The whole & its parts

Contributing to the result

James is leading the process development in his organization and a keen learner. Like everyone, he does see a lot of problems around himself and wants to attend to most of them. But during our coaching sessions, he quickly focuses on his contribution to the situation. The method he found for himself is to focus on his role. What he searches for, is to understand what belongs to his role and what doesn’t.

He is self-aware enough to know that he will not stop seeking solutions for the problems he perceives. What he learned was, that by giving himself a view on the limits of his role he would be able to see how his desire to help intervenes with his ability to help.

Take a professional soccer match. You’ll find it normal to have different roles in the team. And you will expect that a referee pays attention to the process of the game to make sure that it happens within the limits of the rules. The players are tending to their own task which is to be in the game and do everything they can to contribute to winning the game. The referee on the other hand is there to watch the process, he doesn’t care about the way the task is executed as long as it doesn’t interfere with the rules.

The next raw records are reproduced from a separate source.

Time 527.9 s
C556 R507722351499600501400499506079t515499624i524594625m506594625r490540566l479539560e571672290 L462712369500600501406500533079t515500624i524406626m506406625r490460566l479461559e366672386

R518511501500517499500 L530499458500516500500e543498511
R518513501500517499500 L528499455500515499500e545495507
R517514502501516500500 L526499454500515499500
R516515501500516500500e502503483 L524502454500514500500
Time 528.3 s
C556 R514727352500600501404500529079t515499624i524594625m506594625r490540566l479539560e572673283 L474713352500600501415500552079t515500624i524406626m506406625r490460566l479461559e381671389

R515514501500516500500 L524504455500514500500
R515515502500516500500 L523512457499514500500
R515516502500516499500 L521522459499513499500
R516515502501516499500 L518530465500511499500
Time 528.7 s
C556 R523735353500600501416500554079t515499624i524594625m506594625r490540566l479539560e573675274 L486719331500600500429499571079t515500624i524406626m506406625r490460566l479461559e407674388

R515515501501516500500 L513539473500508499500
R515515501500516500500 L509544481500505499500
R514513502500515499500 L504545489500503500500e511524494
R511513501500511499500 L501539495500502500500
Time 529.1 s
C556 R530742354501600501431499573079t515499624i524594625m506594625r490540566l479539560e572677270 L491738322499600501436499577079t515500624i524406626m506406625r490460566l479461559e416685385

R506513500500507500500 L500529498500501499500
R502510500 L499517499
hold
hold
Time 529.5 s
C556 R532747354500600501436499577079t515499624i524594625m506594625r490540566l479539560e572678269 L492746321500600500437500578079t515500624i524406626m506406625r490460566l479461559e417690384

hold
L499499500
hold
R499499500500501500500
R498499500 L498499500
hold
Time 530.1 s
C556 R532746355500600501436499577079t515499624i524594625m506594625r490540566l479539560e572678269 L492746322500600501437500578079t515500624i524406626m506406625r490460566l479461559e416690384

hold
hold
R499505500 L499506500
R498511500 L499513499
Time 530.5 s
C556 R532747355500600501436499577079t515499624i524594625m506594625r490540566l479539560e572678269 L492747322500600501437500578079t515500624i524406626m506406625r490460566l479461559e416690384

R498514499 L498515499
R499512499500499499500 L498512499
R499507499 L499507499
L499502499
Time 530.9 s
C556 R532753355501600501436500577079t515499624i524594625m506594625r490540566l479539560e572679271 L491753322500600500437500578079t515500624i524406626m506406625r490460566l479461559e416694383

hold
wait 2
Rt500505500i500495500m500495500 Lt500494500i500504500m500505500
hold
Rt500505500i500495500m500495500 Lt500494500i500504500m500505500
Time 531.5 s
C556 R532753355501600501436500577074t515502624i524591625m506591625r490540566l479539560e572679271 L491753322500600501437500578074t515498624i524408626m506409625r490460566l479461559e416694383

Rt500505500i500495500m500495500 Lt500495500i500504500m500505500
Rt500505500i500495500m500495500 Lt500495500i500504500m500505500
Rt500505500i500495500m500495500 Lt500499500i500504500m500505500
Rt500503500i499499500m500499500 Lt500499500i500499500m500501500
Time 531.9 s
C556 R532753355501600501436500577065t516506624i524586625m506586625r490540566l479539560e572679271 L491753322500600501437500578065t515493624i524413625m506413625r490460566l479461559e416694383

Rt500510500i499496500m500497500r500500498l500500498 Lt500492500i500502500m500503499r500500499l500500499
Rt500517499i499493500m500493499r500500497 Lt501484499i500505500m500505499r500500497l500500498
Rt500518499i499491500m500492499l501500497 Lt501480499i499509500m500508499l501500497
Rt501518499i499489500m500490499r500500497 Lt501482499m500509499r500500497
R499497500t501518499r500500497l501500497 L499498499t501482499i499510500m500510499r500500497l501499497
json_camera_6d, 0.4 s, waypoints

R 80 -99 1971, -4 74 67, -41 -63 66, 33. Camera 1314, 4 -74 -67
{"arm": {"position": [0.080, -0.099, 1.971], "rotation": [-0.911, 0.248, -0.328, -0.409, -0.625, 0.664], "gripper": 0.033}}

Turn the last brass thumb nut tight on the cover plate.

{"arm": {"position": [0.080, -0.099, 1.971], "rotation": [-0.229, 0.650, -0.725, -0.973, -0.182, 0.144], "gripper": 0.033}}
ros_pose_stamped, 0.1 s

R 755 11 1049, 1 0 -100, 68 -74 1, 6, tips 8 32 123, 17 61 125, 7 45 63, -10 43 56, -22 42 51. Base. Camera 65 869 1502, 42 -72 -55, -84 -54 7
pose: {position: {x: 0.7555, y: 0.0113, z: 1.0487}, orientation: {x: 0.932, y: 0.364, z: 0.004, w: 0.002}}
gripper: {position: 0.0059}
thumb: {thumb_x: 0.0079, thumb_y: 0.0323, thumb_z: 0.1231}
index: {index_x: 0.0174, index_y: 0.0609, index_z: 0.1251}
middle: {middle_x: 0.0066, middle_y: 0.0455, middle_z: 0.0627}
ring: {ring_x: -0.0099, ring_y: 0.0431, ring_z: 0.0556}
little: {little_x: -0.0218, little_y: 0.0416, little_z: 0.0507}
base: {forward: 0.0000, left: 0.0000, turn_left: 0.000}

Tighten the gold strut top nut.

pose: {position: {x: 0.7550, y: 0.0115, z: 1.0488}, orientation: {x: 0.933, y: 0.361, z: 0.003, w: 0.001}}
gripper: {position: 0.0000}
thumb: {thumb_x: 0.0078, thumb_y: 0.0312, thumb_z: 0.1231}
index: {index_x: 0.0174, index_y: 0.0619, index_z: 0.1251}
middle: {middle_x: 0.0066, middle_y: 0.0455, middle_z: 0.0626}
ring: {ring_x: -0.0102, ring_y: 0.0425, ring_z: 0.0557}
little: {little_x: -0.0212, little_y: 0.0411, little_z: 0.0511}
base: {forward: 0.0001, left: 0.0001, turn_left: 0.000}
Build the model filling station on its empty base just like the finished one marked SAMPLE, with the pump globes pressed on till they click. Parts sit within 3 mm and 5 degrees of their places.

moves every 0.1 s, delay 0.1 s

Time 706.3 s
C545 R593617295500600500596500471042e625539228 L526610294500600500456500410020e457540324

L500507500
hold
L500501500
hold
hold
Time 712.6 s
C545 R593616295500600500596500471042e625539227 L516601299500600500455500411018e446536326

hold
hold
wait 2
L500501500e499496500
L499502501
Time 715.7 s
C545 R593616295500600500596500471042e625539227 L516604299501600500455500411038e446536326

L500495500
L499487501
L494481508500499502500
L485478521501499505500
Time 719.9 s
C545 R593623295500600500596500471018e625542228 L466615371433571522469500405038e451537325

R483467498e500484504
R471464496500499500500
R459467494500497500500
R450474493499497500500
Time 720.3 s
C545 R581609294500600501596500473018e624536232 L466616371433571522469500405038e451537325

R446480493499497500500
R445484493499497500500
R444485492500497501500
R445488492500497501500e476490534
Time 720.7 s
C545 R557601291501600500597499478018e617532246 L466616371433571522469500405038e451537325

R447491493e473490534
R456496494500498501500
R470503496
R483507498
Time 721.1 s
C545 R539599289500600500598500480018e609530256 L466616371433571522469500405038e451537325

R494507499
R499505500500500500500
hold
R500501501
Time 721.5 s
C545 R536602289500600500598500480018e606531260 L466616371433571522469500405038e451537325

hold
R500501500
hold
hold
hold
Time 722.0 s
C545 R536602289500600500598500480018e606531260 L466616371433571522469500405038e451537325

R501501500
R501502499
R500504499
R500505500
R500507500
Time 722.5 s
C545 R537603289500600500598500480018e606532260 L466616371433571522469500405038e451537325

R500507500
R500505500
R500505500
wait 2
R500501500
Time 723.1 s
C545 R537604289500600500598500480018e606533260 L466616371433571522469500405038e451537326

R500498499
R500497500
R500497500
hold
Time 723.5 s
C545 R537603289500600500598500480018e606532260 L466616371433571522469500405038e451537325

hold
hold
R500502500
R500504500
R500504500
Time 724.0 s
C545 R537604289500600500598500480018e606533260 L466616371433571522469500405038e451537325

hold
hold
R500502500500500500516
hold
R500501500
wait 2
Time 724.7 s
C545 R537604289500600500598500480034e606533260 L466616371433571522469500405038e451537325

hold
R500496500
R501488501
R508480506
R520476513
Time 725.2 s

By regularly assessing his role, James is learning to see when he is trying to help a player play the ball instead of using the range of options at his disposal as their “referee”. He integrates how easing the flow of the process helps all players to be effective. But also that this may include stopping the game once in a while whenever that is the better way to serves individuals or the game itself.

Like most people in a team, James has different roles he can take up. Knowing that different roles may have conflicts with one another he will assess the situation first. Sometimes he can’t choose roles, in others it is by choosing a different role that he’ll enable himself to succeed in his ambition to help. He knows that he can’t be goalkeeper and center forward at the same time, but he sees that both contribute to the result.

It takes time to learn. That’s because we need to develop the practice.

And sometimes that’s what coaching is about.